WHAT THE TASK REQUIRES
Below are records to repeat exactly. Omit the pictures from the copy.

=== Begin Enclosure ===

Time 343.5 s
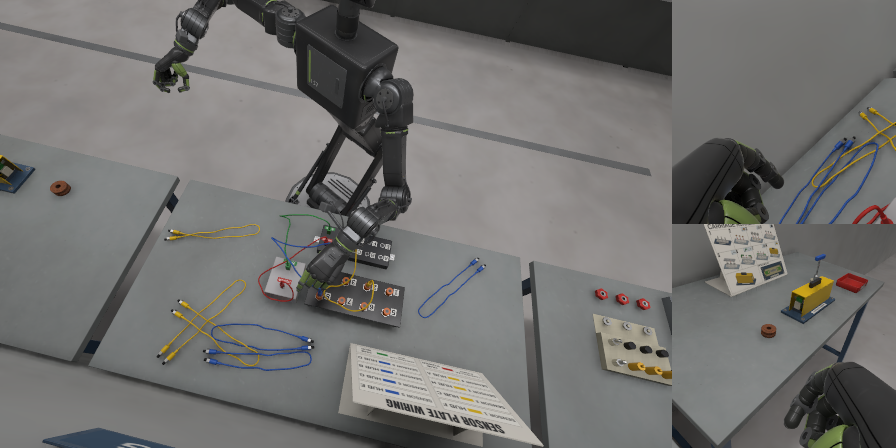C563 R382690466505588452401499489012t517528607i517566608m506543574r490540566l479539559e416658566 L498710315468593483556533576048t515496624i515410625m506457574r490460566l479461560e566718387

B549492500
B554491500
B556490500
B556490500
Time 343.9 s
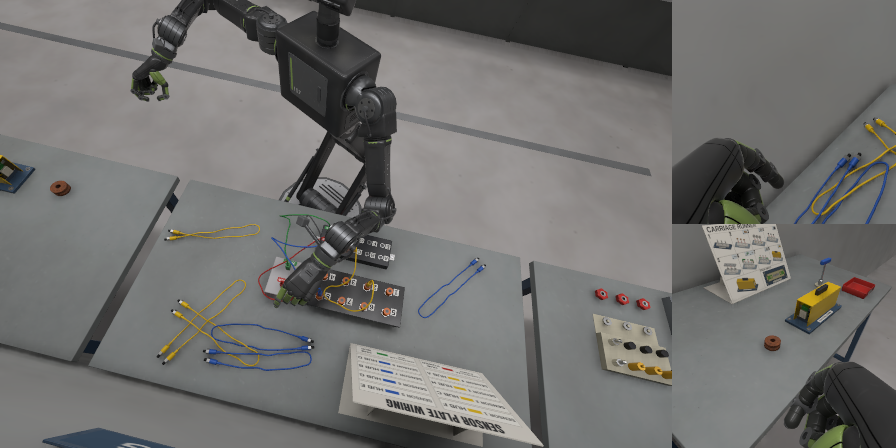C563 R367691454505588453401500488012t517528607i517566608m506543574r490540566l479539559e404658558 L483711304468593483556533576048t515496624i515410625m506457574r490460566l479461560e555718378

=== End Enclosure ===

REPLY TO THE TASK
Time 343.5 s
C563 R382690466505588452401499489012t517528607i517566608m506543574r490540566l479539559e416658566 L498710315468593483556533576048t515496624i515410625m506457574r490460566l479461560e566718387

B549492500
B554491500
B556490500
B556490500
Time 343.9 s
C563 R367691454505588453401500488012t517528607i517566608m506543574r490540566l479539559e404658558 L483711304468593483556533576048t515496624i515410625m506457574r490460566l479461560e555718378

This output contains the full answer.